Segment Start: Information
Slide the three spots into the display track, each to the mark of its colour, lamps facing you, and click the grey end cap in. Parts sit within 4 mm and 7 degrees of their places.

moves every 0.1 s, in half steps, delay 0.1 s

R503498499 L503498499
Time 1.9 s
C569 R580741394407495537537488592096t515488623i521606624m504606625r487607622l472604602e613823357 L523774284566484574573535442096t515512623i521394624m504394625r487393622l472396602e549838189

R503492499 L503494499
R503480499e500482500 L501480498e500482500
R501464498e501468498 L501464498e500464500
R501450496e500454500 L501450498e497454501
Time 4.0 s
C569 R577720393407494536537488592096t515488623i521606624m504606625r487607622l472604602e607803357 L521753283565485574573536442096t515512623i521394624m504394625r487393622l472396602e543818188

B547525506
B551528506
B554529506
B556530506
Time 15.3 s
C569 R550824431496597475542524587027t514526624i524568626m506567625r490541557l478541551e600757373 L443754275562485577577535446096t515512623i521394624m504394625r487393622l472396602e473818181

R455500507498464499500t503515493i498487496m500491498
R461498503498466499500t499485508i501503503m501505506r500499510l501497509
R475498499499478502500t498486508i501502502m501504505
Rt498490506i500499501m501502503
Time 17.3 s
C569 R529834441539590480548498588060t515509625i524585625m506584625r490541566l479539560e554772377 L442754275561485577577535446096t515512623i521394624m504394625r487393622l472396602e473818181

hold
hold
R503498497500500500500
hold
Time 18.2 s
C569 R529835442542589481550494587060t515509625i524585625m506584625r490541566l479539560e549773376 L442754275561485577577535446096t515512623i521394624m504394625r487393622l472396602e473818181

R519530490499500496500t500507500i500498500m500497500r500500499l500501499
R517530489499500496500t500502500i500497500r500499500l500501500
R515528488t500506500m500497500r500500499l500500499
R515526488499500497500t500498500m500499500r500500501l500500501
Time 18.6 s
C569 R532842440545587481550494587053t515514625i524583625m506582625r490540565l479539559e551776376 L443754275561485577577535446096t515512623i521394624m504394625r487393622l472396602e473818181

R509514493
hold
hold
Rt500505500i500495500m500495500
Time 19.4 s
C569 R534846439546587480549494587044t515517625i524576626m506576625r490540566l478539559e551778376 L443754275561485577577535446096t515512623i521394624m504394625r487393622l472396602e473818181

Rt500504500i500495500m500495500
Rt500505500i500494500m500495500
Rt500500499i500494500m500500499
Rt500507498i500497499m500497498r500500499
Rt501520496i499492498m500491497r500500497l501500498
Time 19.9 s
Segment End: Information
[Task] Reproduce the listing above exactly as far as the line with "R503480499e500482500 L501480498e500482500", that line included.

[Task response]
Slide the three spots into the display track, each to the mark of its colour, lamps facing you, and click the grey end cap in. Parts sit within 4 mm and 7 degrees of their places.

moves every 0.1 s, in half steps, delay 0.1 s

R503498499 L503498499
Time 1.9 s
C569 R580741394407495537537488592096t515488623i521606624m504606625r487607622l472604602e613823357 L523774284566484574573535442096t515512623i521394624m504394625r487393622l472396602e549838189

R503492499 L503494499
R503480499e500482500 L501480498e500482500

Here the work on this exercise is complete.